Rheumatoid Arthritis Treatment
There is no cure for rheumatoid arthritis. Treatment for RA aims to reduce the inflammation in the joints. Treatment typically involves medications, Surgery may be necessary in cases of severe joint damage. The types of medication usually include a combination of NSAIDs can relieve pain and reduce inflammation. Advil and Motrin are two examples are examples. Steroids such as prednisone and Medrol reduce inflammation and pain and slow the nerve damage. They do become less effective with long term use.
Doctors are prescribing disease modifying antirheumatic drugs (DMARDs). These are now prescribed early in the course of Rheumatoid Arthritis treatment to slow the course the disease and save the joints and other tissues from permanent damage. Common DMARDS include Plaquenil Azulfidine and Methotrexate. These meds can have potentially serious side effects such as increased susceptibility to infection.

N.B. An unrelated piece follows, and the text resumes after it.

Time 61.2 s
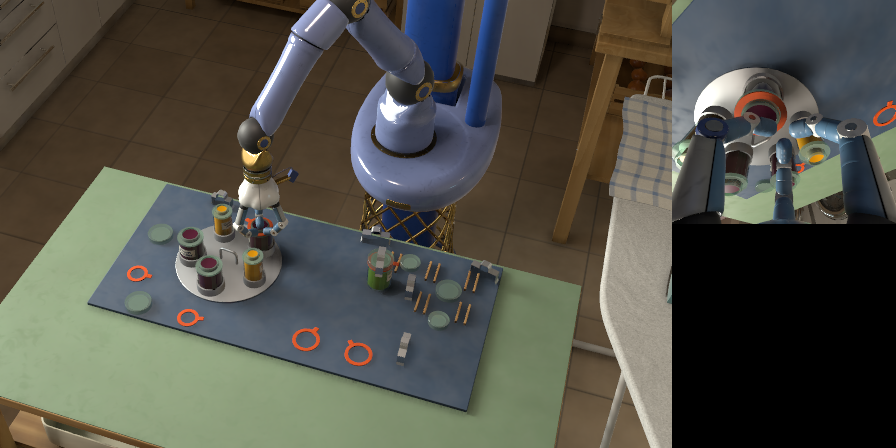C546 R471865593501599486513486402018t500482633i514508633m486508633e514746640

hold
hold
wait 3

Prognosis of Underwriting Rheumatoid Arthritis
The course of RA is highly variable. After 10 years approximately 20% have no disability or deformity of joints. However most individuals with Rheumatoid Arthritis have a progressive course marked by exacerbations and remissions with some loss of function occurring. Normal activities can often be maintained in about a quarter of these cases.
The most common cause of death in RA is cardiovascular disease cancers or infection. Factors associated with poor prognosis include older age longer duration of the disease, multiple joint involvement high level or rheumatoid factor. Other factors which have the potential to reduce life expectancy include severe disability vasculitis and other extra articular disorders as well as the potentially toxic medications used.
Classes and Severity of Rheumatoid Arthritis
For rating purposes rheumatoid arthritis may be classified as mild moderate or severe.
Criteria for each are:
Mild
Minimal pain or stiffness in peripheral joints no or minimal swelling no deformity. Continuous treatment required. Occasional use of aspirin and negative rheumatoid factor able to carry out normal activities of daily living.
Moderate
Moderate pain and stiffness, more extensive joint involvement slight deformity or limitation of movements in affected joints. Requires frequent or continuous treatment RF is positive ESR < 55. Applicant is able to carry out most or all ADLs with limited difficulty. Or assistance.
Severe
Chronic active disease with no complete freedom from pain, marked deformities with serious restrictions of movement and impairment of function. Lesions (i.e. nodules pulmonary fibrosis) Continuous treatment which includes oral steroids Imuran Embrel Rituxan. Rheumatoid nodules.
Current statistics indicate that 50% of Rheumatoid Arthritis patients are work disabled 10 years after onset. Underwriters will consider whether the occupation requires manual dexterity or physical agility.
In order to properly appraise the risk the term life insurance underwriter will be looking at age of onset the disease duration severity pattern joint affected results of all investigations, any extra articular manifestations. They will also be looking at complications with morbidity as well as level of functioning and occupation history.
Some very mild cases may qualify for preferred consideration but they will be very few. Risk Classification for your term life rates is based on whether the disease process is mild moderate or severe. Mild is generally STD to table 2 and moderate would be Table 2 to 3 with severe generally table 4 to 6. If Rheumatoid Arthritis is associated with any signs of vasculitis or interstitial lung disease these are usually declined. Up to 4 tables may be added for some other extra articular manifestations.
Conclusion
While some very mild forms of Rheumatoid Arthritis might qualify for preferred most will require a rating, based on whether it is mild moderate to severe. Many of the meds used to control the more severe forms or RA can have some toxic side effects. More than 50% of Rheumatoid Arthritis patients are work disabled within 10 years.